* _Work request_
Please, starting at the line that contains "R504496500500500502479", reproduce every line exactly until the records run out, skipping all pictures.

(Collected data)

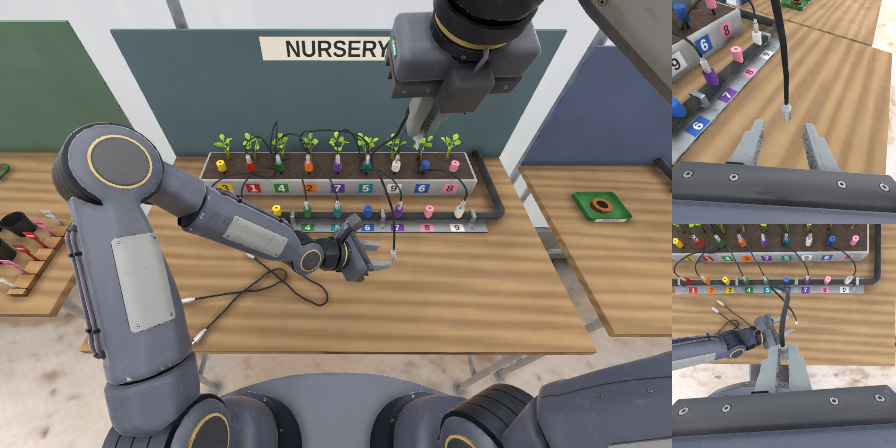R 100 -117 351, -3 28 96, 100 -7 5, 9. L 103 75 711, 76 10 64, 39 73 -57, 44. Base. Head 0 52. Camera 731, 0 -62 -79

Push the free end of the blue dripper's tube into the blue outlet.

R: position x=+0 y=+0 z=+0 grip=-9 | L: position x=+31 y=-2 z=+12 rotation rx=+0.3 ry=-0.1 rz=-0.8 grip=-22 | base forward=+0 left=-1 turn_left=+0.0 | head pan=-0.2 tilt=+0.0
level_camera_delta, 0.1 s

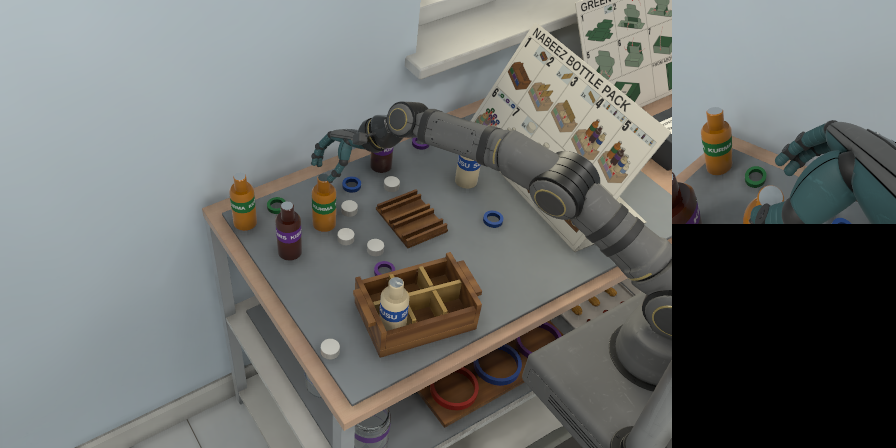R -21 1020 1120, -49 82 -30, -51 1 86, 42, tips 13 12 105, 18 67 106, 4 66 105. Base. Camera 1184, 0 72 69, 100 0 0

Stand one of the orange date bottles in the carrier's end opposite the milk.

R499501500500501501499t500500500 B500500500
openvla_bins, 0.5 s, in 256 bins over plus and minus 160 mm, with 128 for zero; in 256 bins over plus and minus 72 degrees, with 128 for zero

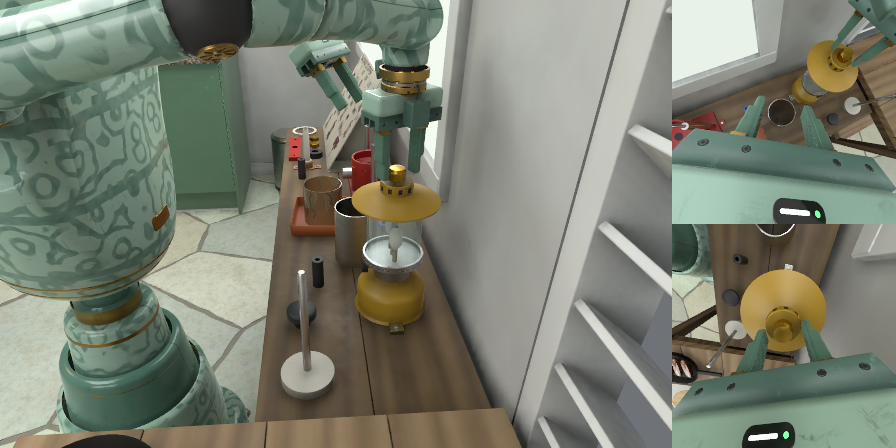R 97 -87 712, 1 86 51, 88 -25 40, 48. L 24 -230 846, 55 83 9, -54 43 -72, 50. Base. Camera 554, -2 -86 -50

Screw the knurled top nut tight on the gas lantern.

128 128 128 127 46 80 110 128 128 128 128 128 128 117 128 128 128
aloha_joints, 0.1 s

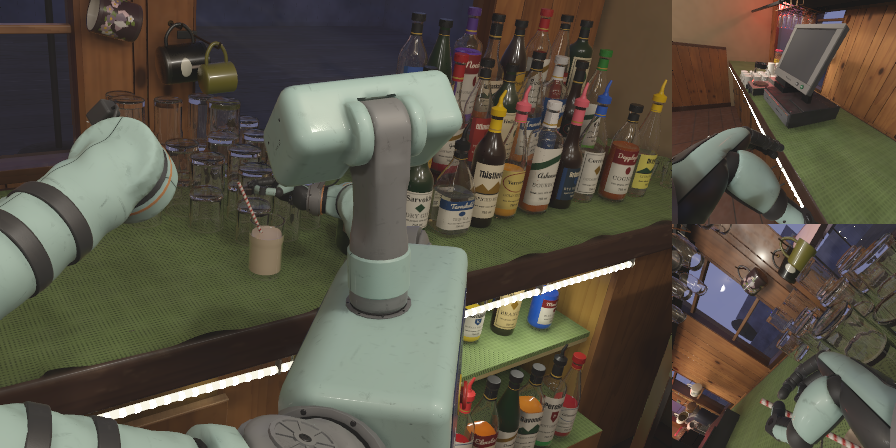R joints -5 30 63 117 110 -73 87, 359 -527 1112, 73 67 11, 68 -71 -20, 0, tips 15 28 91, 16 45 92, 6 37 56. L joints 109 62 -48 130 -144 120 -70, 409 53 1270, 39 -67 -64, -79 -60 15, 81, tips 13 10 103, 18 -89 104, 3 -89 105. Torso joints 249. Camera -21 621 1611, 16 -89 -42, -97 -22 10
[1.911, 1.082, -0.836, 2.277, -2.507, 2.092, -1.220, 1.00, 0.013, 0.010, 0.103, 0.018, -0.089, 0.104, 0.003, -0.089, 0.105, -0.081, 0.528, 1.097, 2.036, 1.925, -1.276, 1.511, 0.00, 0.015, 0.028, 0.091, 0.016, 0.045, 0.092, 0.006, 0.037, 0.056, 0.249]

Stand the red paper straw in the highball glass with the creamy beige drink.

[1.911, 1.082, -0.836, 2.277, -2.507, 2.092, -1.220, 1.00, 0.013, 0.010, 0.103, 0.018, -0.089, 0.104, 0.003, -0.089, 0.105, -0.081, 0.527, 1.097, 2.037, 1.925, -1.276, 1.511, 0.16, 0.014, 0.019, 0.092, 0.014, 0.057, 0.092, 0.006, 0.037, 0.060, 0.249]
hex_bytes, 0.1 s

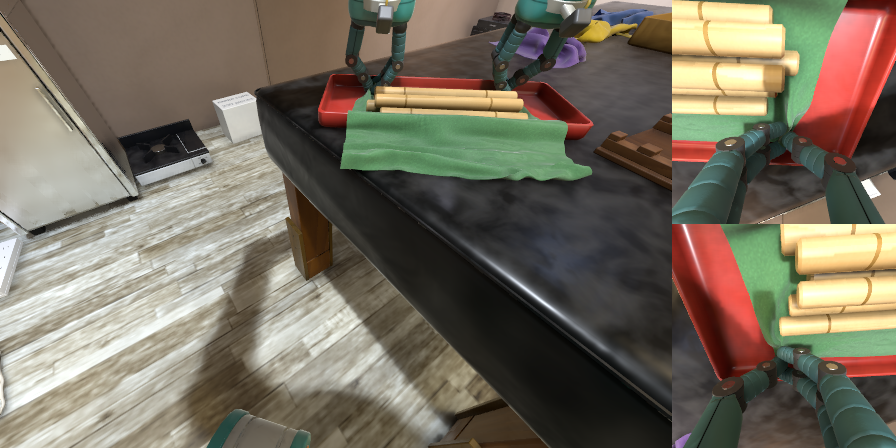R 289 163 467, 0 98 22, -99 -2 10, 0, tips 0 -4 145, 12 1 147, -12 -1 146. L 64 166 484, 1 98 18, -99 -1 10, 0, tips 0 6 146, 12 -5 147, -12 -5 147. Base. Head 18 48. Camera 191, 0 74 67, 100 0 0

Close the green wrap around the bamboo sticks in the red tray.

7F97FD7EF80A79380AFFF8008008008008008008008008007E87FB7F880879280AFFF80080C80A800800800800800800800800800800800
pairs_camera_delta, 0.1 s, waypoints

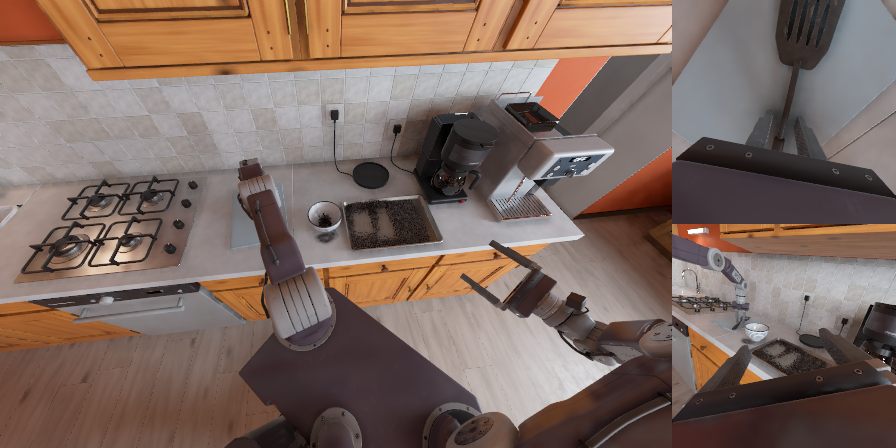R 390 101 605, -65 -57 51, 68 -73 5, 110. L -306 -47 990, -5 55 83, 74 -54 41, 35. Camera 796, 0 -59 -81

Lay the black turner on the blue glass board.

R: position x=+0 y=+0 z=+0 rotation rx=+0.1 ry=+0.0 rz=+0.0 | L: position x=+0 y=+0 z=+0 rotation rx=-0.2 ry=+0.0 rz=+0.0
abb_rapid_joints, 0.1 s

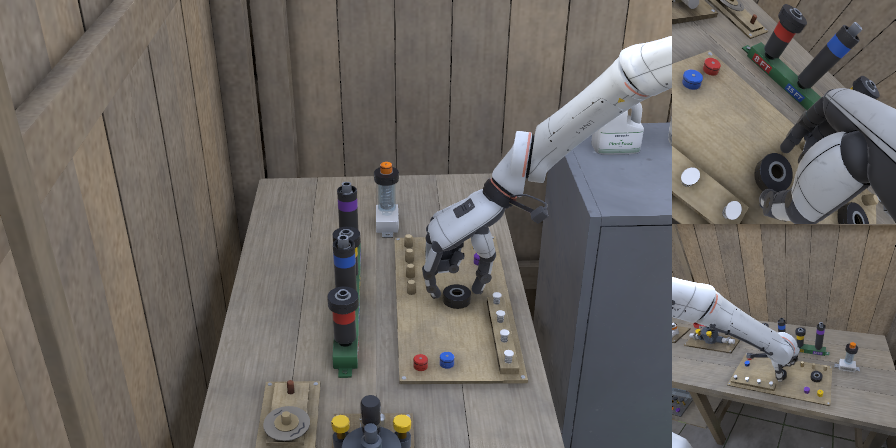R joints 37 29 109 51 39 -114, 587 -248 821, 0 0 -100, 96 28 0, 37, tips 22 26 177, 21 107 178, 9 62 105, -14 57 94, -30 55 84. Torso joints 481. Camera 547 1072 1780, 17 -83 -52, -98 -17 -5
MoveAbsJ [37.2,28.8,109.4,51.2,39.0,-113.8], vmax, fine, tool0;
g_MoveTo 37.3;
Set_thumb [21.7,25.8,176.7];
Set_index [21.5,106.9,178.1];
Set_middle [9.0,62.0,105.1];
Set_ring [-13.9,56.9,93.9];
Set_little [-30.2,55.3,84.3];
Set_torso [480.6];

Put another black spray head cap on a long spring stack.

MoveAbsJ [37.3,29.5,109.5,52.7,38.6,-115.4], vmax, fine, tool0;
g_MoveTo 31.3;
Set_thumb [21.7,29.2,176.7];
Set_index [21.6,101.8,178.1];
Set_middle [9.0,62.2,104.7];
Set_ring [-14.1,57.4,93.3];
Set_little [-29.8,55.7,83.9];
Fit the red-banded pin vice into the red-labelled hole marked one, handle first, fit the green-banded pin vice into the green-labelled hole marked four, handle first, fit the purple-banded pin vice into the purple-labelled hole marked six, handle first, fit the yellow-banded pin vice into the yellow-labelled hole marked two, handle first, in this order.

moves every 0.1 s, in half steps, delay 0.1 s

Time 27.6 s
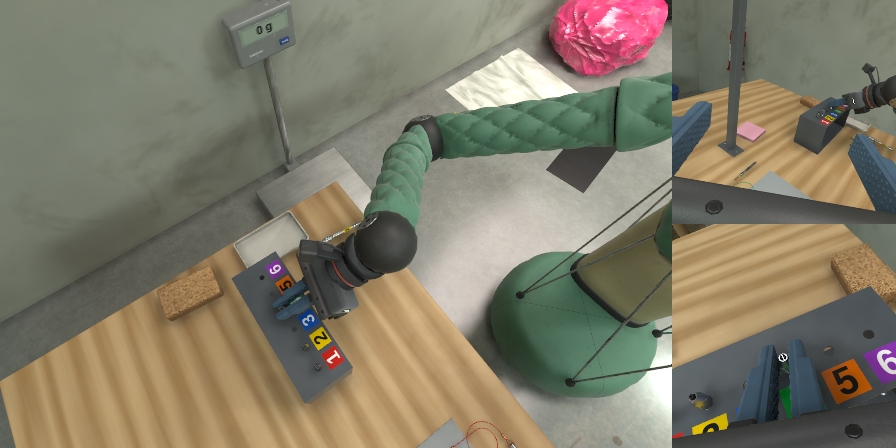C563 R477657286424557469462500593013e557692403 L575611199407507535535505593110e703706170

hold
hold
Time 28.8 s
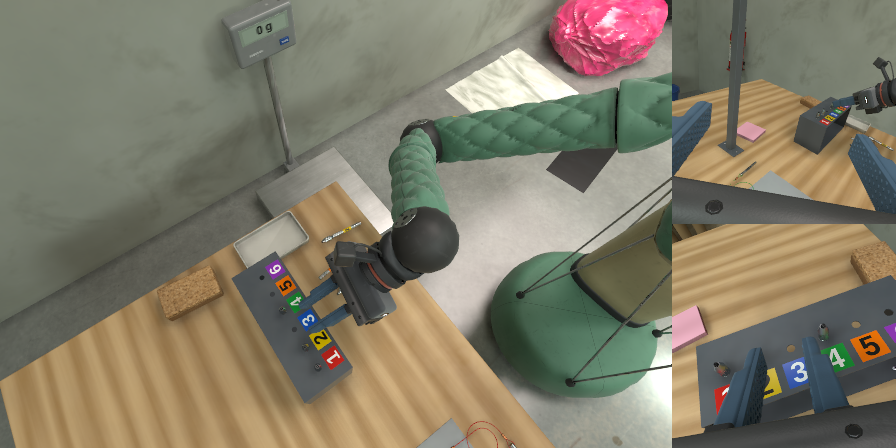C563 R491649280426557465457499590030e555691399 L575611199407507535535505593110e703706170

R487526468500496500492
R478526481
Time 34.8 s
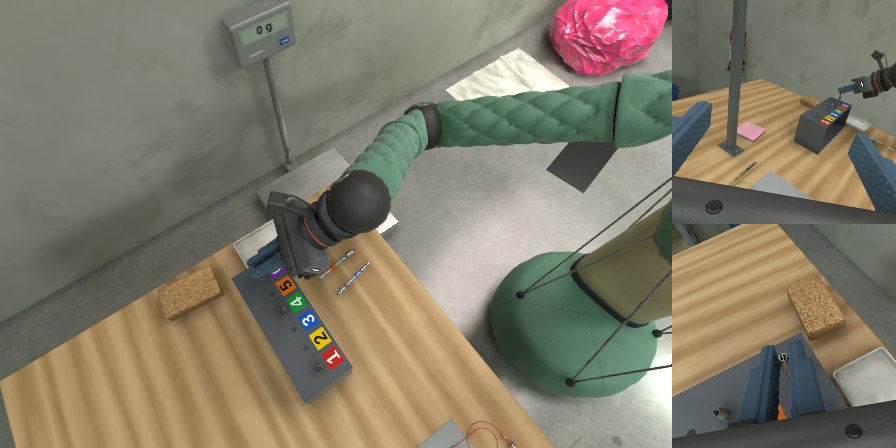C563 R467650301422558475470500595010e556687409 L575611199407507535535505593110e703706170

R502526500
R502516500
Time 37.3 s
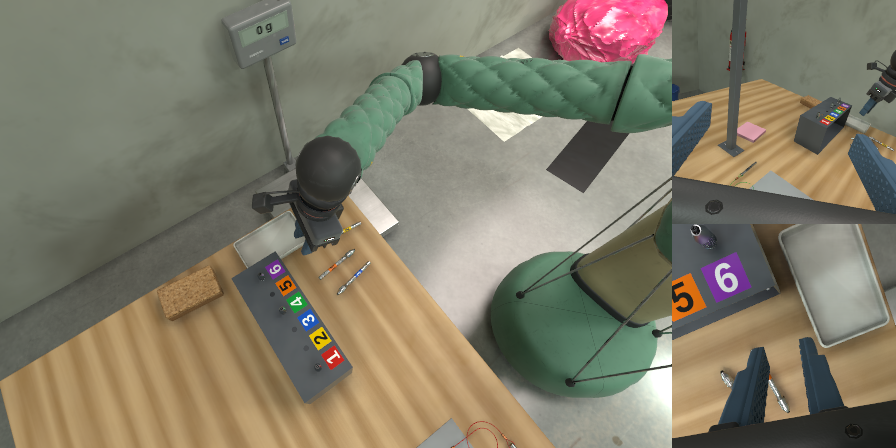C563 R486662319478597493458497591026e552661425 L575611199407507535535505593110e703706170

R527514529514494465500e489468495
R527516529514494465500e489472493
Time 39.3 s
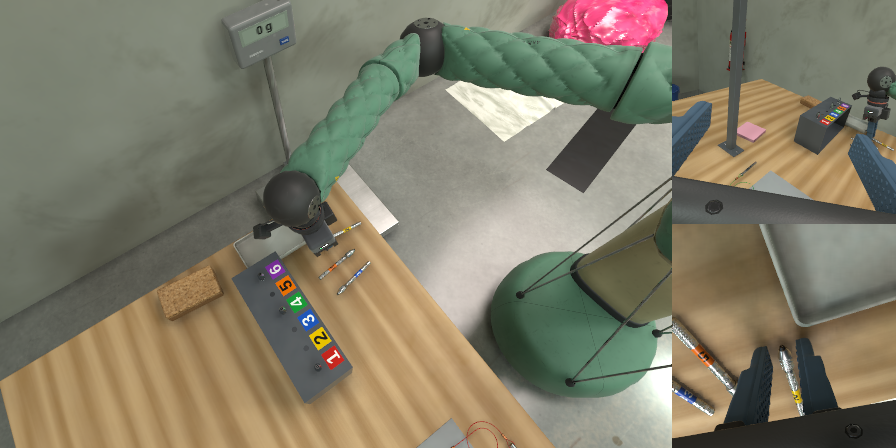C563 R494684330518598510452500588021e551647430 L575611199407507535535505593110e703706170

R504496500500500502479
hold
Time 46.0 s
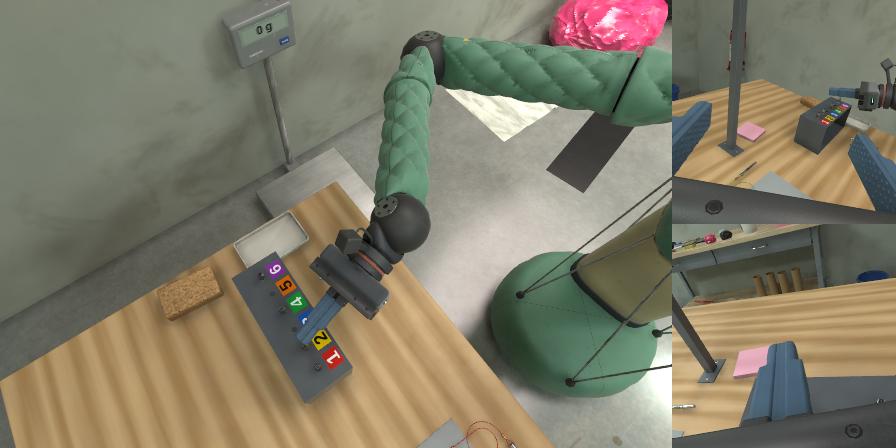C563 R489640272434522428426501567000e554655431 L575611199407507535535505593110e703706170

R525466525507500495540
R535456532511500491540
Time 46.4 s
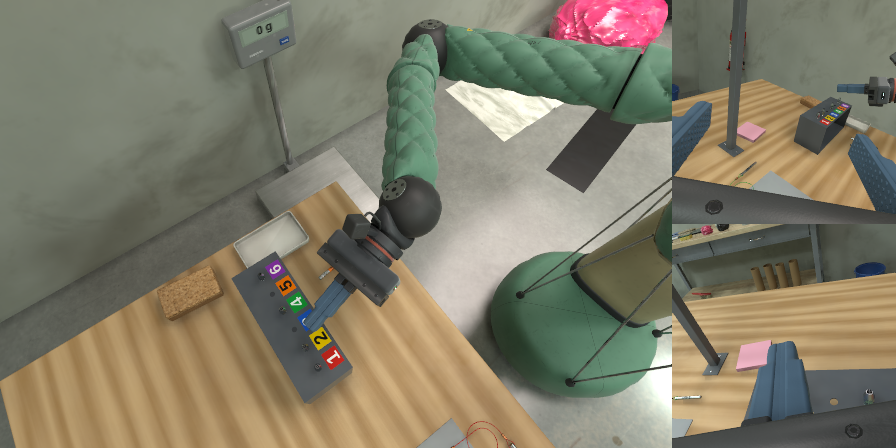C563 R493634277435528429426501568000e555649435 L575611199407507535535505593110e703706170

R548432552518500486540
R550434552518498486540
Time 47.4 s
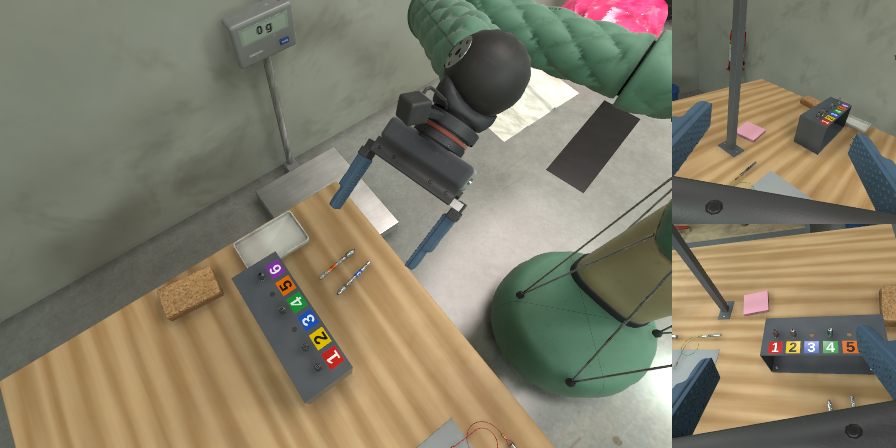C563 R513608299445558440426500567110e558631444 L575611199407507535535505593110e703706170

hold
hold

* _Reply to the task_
R504496500500500502479
hold
Time 46.0 s
C563 R489640272434522428426501567000e554655431 L575611199407507535535505593110e703706170

R525466525507500495540
R535456532511500491540
Time 46.4 s
C563 R493634277435528429426501568000e555649435 L575611199407507535535505593110e703706170

R548432552518500486540
R550434552518498486540
Time 47.4 s
C563 R513608299445558440426500567110e558631444 L575611199407507535535505593110e703706170

hold
hold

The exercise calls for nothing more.